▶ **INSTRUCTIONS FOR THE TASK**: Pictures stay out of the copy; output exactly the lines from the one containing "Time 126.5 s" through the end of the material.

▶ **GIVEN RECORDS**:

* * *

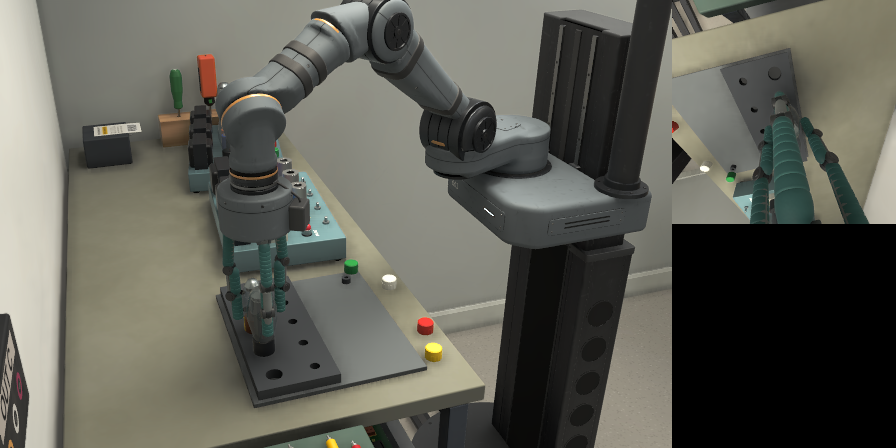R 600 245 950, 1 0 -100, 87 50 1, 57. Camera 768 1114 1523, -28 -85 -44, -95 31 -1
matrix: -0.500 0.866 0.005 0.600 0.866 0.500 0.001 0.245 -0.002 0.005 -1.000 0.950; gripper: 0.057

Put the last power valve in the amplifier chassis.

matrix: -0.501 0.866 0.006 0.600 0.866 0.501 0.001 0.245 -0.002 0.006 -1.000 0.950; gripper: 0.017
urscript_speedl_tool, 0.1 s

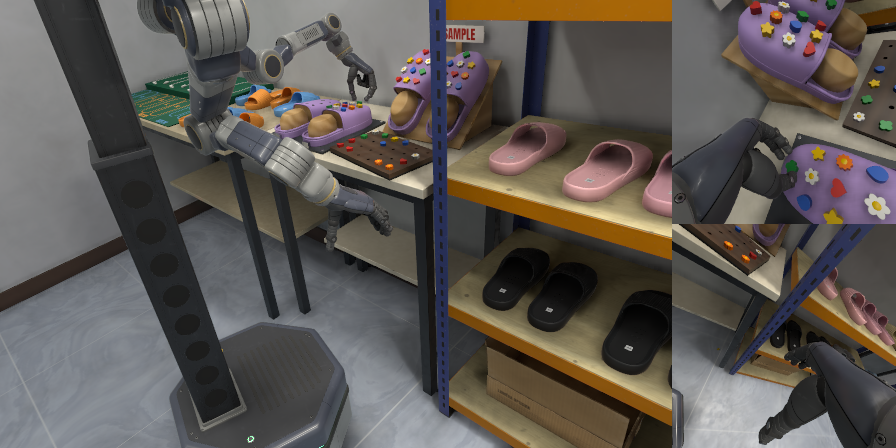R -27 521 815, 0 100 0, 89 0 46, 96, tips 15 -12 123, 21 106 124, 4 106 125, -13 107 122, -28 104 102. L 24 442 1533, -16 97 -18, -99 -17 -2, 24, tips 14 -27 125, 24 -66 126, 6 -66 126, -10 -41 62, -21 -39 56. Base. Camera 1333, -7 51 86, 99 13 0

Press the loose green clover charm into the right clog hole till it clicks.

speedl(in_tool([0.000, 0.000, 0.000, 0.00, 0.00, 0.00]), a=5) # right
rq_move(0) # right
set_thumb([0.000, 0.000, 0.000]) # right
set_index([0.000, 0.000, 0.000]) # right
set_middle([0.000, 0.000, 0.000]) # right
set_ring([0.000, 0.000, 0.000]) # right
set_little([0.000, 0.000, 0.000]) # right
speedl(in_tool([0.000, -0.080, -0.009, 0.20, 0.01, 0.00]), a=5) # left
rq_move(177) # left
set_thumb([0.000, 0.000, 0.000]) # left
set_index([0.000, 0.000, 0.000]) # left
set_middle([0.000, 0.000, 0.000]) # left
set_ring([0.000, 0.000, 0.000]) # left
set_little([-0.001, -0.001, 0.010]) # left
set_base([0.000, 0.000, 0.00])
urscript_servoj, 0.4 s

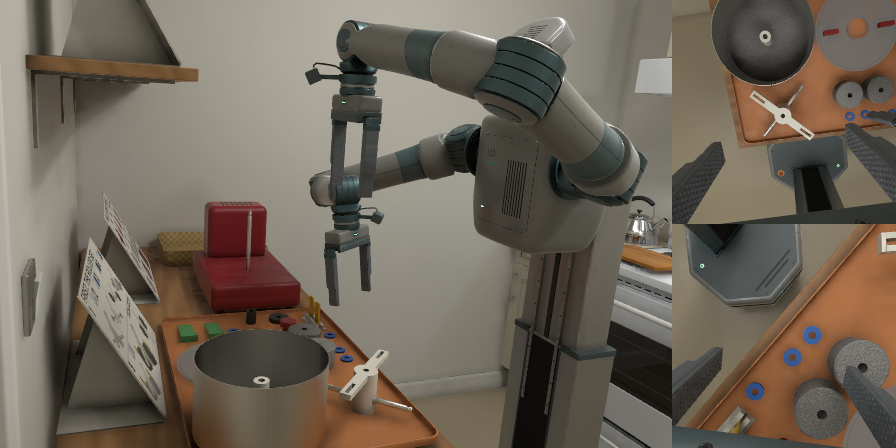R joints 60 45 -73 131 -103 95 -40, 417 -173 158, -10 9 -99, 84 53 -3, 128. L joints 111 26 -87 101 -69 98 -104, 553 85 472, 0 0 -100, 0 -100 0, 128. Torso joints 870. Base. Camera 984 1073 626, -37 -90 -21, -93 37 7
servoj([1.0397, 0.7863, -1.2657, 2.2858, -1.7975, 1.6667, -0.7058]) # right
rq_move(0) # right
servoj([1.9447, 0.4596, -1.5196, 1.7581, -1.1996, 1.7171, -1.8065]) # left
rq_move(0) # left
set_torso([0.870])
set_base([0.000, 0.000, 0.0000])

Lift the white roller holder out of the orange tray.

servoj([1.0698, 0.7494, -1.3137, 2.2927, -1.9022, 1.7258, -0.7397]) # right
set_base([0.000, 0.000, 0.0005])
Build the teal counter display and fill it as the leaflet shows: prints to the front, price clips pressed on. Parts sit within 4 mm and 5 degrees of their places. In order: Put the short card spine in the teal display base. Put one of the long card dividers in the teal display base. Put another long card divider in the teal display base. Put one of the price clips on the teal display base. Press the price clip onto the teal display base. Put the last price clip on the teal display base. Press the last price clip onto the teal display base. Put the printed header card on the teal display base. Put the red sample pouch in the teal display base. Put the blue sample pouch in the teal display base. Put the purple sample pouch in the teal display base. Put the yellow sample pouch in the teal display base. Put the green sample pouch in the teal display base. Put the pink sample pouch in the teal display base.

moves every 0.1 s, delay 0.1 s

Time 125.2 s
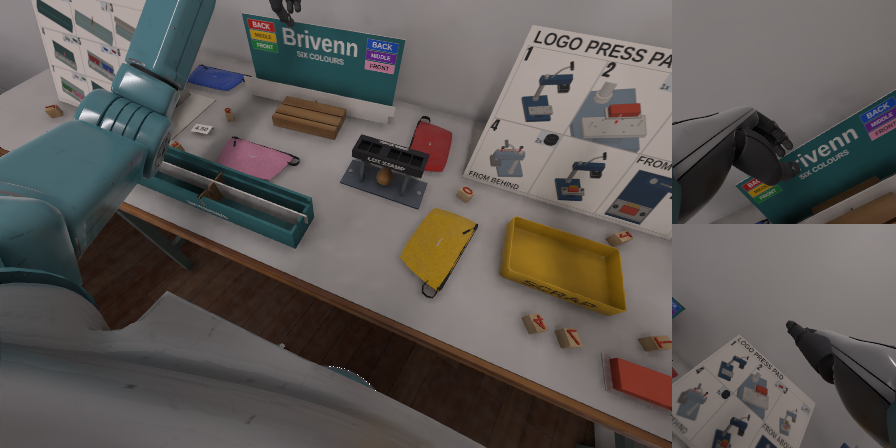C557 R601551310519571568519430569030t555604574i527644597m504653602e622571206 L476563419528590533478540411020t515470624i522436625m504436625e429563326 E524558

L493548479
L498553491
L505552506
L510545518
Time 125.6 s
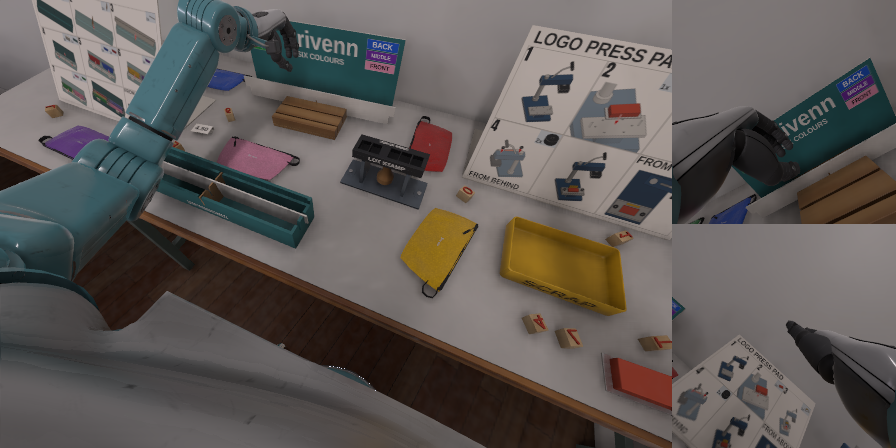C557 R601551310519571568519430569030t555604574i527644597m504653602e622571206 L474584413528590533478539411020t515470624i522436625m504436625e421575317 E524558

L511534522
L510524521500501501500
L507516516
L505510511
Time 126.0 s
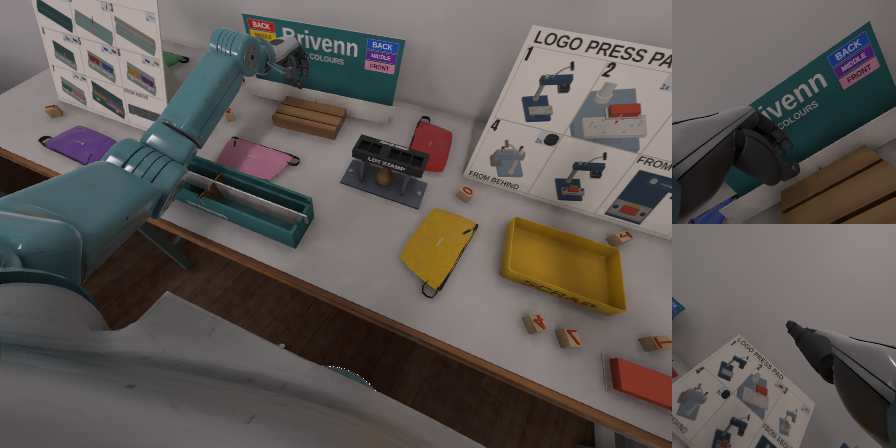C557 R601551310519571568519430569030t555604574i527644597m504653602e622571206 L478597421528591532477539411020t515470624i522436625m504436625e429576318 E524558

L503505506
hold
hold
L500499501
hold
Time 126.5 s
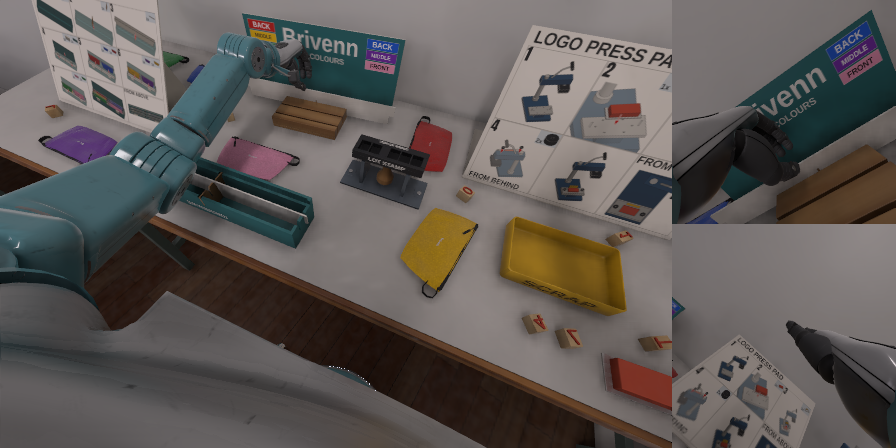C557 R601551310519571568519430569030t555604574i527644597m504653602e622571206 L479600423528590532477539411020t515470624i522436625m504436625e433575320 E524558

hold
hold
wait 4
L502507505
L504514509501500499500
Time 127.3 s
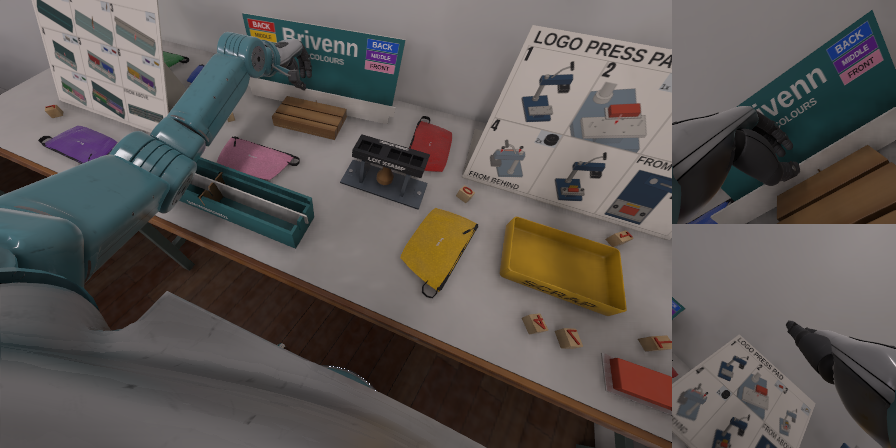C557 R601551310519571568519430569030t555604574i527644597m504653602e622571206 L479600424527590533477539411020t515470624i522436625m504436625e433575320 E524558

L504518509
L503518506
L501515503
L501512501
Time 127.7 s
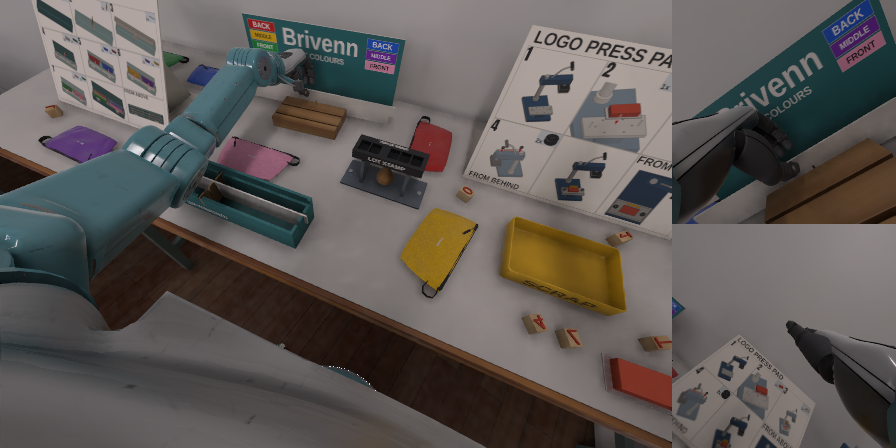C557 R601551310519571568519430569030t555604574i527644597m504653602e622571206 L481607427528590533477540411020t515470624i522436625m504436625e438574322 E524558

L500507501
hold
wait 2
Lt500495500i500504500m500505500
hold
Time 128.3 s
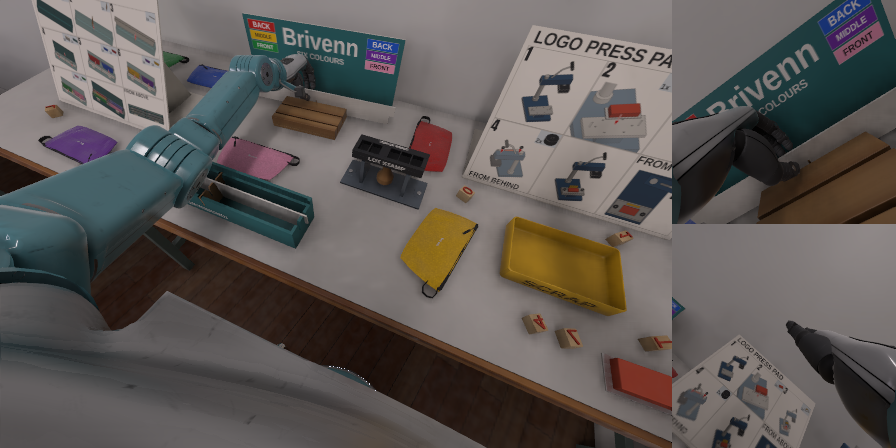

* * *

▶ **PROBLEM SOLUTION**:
Time 126.5 s
C557 R601551310519571568519430569030t555604574i527644597m504653602e622571206 L479600423528590532477539411020t515470624i522436625m504436625e433575320 E524558

hold
hold
wait 4
L502507505
L504514509501500499500
Time 127.3 s
C557 R601551310519571568519430569030t555604574i527644597m504653602e622571206 L479600424527590533477539411020t515470624i522436625m504436625e433575320 E524558

L504518509
L503518506
L501515503
L501512501
Time 127.7 s
C557 R601551310519571568519430569030t555604574i527644597m504653602e622571206 L481607427528590533477540411020t515470624i522436625m504436625e438574322 E524558

L500507501
hold
wait 2
Lt500495500i500504500m500505500
hold
Time 128.3 s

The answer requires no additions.